Son las 7:00 Pm en punto voy entrando al restaurante más caro y famoso de la ciudad, claro todo lo mejor para Hank Vanderwaal, el mesero me guía hasta su mesa, cuando llegamos este abre la silla para mí y le agradezco con una sonrisa me pasa la carta y se marcha.
—Padre — digo saludándolo, él me mira y sonríe.
—Hija mía — dice y toma mis manos y les da un beso a cada una — ¿Cómo estás? — me pregunta sonriendo.
—Bien papá ya sabes el trabajo en la empresa no se hace esperar — digo y miro la carta, tengo hambre.
—Deberías descansar un poco, casi no te veo ¿Es que ya no me quieres? — dice haciendo un puchero.
—Claro que te quiero padre y te quiero mucho, solo que no quiero descuidar la empresa ya sabes es nuestro patrimonio y lo que nos queda de mamá — él asiente y baja la cabeza.
—Ya serán 10 años de ese trágico día — yo asiento y veo el dolor en sus ojos —Yo siempre voy a lamentar haberte quitado a tu madre — yo niego.
—No fue tu culpa papá, ellos lo hicieron — digo y me paro para abrazarlo —Pero no vinimos hablar de cosas tristes — digo sonriendo y sentándome de nuevo, él asiente.
—Tienes razón, vengo hablar de un tema muy serio contigo — dice y eso me asusta.
— ¿Qué es padre? — digo prestándole toda mi atención.
—Hija, ya estoy viejo y ya no puedo con la empresa y más así que te daré el cargo completo de la empresa que es tu herencia — yo sonrió por qué al fin tengo lo que quiero —Pero — y mi sonrisa se borra, los pero de mi papá sin muy malos —Debes casarte para tenerla empresa totalmente — dice simplemente, lo miro sorprendida.
—No puedes hacer eso padre — digo alzando la voz y así llamando la atención de las personas de las mesas más cercanas — ¿Cómo que casarme? — digo bajando la voz.
—Si hija, quiero saber que ya eres una mujer madura, hecha y derecha que puede tener las riendas de la empresa — dice simplemente.
—Sí, pero para eso no necesito casarme — digo desesperada, él se encoge de hombros.

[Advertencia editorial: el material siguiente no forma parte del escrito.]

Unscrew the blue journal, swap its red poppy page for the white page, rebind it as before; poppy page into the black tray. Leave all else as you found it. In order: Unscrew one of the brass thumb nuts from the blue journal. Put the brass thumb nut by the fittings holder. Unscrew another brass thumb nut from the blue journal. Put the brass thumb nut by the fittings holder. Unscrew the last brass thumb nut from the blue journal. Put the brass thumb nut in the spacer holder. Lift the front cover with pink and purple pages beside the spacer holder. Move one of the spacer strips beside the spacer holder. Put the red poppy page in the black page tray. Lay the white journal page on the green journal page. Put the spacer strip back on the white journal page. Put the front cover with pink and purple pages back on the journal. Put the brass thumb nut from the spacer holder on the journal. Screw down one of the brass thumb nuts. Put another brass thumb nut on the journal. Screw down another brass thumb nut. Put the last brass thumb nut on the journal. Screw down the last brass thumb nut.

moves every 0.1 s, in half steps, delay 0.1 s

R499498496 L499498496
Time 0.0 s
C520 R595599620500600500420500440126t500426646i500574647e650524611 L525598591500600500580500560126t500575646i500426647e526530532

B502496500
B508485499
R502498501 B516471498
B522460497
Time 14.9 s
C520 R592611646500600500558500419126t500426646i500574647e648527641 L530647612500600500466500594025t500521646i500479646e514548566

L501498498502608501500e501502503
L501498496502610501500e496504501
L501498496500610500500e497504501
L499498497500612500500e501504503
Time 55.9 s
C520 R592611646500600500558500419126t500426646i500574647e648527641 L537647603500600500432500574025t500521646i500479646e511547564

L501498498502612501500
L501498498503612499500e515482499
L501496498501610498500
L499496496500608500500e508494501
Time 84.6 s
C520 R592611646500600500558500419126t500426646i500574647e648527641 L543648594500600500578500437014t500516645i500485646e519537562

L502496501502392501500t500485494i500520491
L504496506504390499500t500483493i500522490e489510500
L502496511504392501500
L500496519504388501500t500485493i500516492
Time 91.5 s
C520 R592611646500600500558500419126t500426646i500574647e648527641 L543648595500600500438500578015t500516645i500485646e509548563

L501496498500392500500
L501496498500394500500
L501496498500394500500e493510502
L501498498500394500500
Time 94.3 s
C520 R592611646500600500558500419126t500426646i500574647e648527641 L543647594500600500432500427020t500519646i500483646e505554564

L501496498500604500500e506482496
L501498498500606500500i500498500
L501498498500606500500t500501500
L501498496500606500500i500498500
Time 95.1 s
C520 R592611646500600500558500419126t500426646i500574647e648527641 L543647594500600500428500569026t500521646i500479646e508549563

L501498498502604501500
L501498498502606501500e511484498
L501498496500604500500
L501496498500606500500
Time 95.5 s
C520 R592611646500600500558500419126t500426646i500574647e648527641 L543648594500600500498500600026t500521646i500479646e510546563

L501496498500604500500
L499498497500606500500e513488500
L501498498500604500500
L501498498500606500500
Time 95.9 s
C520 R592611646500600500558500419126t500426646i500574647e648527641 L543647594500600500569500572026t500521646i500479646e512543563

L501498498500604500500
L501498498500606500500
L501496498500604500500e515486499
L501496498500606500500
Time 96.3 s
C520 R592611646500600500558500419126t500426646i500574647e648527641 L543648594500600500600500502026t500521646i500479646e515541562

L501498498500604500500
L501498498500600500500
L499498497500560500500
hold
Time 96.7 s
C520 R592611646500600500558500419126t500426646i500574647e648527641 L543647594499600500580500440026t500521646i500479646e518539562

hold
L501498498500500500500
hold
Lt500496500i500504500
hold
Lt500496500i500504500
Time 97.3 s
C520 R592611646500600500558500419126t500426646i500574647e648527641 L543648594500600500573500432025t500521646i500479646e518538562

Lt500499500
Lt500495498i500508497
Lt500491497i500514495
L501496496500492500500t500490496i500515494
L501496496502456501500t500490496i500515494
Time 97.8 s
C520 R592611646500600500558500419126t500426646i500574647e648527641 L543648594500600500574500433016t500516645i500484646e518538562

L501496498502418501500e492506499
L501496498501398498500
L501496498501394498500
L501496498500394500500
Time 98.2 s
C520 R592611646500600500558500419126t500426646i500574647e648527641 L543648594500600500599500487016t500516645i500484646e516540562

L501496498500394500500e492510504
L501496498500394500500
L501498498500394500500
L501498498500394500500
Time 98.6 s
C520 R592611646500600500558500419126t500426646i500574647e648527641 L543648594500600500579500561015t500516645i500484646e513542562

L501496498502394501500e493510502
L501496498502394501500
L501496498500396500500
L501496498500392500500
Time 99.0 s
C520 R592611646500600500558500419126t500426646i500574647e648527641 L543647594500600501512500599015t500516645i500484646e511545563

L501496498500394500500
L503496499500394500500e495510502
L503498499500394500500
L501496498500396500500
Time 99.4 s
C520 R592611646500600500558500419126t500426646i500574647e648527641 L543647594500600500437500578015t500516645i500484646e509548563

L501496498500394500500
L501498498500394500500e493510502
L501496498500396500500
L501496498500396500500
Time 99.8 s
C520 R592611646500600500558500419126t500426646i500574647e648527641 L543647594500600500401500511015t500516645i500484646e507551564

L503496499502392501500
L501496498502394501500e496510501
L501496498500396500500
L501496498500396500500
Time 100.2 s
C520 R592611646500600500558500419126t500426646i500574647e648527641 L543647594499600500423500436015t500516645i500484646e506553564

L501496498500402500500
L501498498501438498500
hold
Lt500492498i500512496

—Es eso o nada — dice y llama al camarero que me trajo hasta su mesa —Tomate tu tiempo, sal conoce a alguien, enamórate y cásate es más ten hijos y así sabré que puedo confiar mi empresa en tus manos — dice y le ordena al mesero traer el mejor vino tinto que tengan.
Piensa, piensa Gabriela ¿Cómo me conseguiré un esposo tan pronto? Debe ser alguien en el que confíe, que conozca desde hace tiempo.
Ethan Cohen
Su nombre viene a mi mente, él es el candidato correcto, le conozco y le tengo confianza.
—Pues no tendrás que esperar tanto padre, porque ya estoy casada — digo sonriendo, me mira sorprendido.
—No juegues con eso Gabriela — yo niego.
—Cómo crees que jugaría con algo como eso padre — digo haciéndome la ofendida —En verdad me casé — digo suspirando como una enamorada.
— ¿Quién es? ¿Cuándo te casaste? ¿Por qué no me invitaste a la boda señorita? — me ataca con preguntas.
—Ya calmado — digo parando el bombardeo de preguntas —Es Ethan — él hace una mueca —Si padre mi asistente, me casé hace un mes y no te invite porque fue de un día para otro, estamos tan enamorados que decidimos no esperar y solo estamos casados por lo civil — él asiente.
—Bien — dice y se para —Quiero hablar con ambos mañana en casa, están invitados a cenar para hablar de su boda por la iglesia y olvídate de una pequeña será a lo grande quiero que todos sepan que mi pequeña ya está casada — miro cómo se va cantado.